Distributed by: Netflix WATCH NOW


Wildlife
Country: USA
In the impressive directorial debut from actor Paul Dano (There Will Be Blood), a carefully wrought adaptation of Richard Ford’s 1990 novel, a family comes apart one loosely stitched seam at a time. We are in the lonely expanses of the American west in the mid-’60s. An affable man (Jake Gyllenhaal), down on his luck, runs off to fight the wildfires raging in the mountains. His wife (Carey Mulligan) strikes out blindly in search of security and finds herself running amok. It is left to their young adolescent son Joe (Ed Oxenbould) to hold the center.
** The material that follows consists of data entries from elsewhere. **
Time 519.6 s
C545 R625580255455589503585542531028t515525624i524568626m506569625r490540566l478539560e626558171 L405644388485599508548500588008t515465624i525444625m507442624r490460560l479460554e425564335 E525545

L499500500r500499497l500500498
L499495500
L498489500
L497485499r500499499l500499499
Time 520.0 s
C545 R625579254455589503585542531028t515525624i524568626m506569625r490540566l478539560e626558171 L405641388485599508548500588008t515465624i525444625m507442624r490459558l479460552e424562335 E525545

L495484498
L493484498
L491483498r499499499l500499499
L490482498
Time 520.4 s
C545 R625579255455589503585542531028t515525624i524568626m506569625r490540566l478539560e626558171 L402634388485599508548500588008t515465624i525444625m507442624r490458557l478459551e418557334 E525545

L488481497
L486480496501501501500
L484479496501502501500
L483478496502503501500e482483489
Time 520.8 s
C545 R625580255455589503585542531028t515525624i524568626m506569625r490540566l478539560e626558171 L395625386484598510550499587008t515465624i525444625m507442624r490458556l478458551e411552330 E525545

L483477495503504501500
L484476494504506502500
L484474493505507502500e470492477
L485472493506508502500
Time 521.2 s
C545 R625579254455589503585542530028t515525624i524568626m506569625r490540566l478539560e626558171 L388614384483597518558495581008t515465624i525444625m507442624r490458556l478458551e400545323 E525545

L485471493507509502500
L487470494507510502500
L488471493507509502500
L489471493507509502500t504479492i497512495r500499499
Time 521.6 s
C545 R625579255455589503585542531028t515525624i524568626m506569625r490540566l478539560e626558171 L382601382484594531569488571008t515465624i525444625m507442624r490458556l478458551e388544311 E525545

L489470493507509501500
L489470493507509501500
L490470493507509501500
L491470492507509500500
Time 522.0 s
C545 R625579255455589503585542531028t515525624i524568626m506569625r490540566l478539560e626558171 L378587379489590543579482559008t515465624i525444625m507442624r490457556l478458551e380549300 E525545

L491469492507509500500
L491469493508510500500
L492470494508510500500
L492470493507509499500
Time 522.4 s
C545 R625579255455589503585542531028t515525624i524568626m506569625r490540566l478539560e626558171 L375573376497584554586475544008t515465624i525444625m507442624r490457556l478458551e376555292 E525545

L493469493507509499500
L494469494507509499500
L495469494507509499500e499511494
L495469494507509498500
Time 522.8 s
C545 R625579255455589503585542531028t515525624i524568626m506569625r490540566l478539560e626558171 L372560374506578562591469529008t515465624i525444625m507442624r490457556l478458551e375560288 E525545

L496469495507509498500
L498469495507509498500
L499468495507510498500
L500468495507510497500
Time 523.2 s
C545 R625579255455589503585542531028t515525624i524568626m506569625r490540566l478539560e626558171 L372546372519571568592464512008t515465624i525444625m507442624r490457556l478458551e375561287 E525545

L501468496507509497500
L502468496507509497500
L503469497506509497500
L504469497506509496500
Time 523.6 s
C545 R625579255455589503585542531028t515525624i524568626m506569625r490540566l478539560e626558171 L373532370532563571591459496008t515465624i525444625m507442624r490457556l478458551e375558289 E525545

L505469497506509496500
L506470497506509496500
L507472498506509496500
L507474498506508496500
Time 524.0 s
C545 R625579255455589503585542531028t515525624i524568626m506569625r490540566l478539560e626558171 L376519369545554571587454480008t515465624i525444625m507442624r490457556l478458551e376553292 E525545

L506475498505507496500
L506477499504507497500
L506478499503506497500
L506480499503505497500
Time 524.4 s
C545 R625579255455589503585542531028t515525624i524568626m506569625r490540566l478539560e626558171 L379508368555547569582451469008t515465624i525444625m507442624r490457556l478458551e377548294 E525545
Co-written by Zoe Kazan, Wildlife is made with a sensitivity and at a level of craft that are increasingly rare in movies.
Cannes Film Festival, Sundance Film Festival, Toronto International Film Festival
Awards: Golden Camera – Cannes Film Festival (Nominee), Grand Jury Prize – Sundance Film Festival (Nominee), People’s Choice Award – Toronto International Film Festival (Nominee)
Distributed by: IFC Films 10/19/2018

Melissa says: I’ll see anything with Paul Dano because he always brings incredible sincerity to his characters. I’m very curious to see how that sincerity translates behind the camera.


Burning
Country: South Korea
Expanded from Haruki Murakami’s short story “Barn Burning,” the sixth feature from Korean master Lee Chang-dong, known best in the U.S. for such searing, emotional dramas as Secret Sunshine (NYFF45) and Poetry (NYFF48), begins by tracing a romantic triangle of sorts: Jongsu (Yoo Ah-in), an aspiring writer, becomes involved with a woman he knew from childhood, Haemi (Jun Jong-seo), who is about to embark on a trip to Africa. She returns some weeks later with a fellow Korean, the Gatsby-esque Ben (Steven Yeun), who has a mysterious source of income and a very unusual hobby. A tense, haunting multiple-character study, the film accumulates a series of unanswered questions and unspoken motivations to conjure a totalizing mood of uncertainty and quietly bends the contours of the thriller genre to brilliant effect.
Cannes Film Festival, Munich Film Festival, Toronto International Film Festival
Awards: FIPRESCI Prize – Cannes Film Festival (Winner), Vulcain Prize for the Technical Artist – Cannes Film Festival (Winner), Palme d’Or – Cannes Film Festival (Nominee), ARRI/OSRAM Award – Munich Film Festival (Nominee), People’s Choice Award – Toronto International Film Festival (Nominee)
Distributed by: Well Go USA 10/26/2018

Melissa says: I’ve been continually impressed with South Korean cinema, so there’s no reason to think this will be anything less than amazing.


At Eternity’s Gate
North American Premiere
Country: USA, France
Julian Schnabel’s ravishingly tactile and luminous new film takes a fresh look at the last days of Vincent van Gogh, and in the process revivifies our sense of the artist as a living, feeling human being. Schnabel; his co-writers Jean-Claude Carrière and Louise Kugelberg, also the film’s editor; and cinematographer Benoît Delhomme strip everything down to essentials, fusing the sensual, the emotional, and the spiritual. And the pulsing heart of At Eternity’s Gate is Willem Dafoe’s shattering performance: his Vincent is at once lucid, mad, brilliant, helpless, defeated, and, finally, triumphant. With Oscar Isaac as Gauguin, Rupert Friend as Theo, Mathieu Amalric as Dr. Gachet, Emmanuelle Seigner as Madame Ginoux, and Mads Mikkelsen as The Priest.
Venice Film Festival
Awards: Best Film – Venice Film Festival (Nominee)
Distributed by: CBS Films 11/16/2018

Melissa says: If nothing less, Willem Dafoe will be worth watching.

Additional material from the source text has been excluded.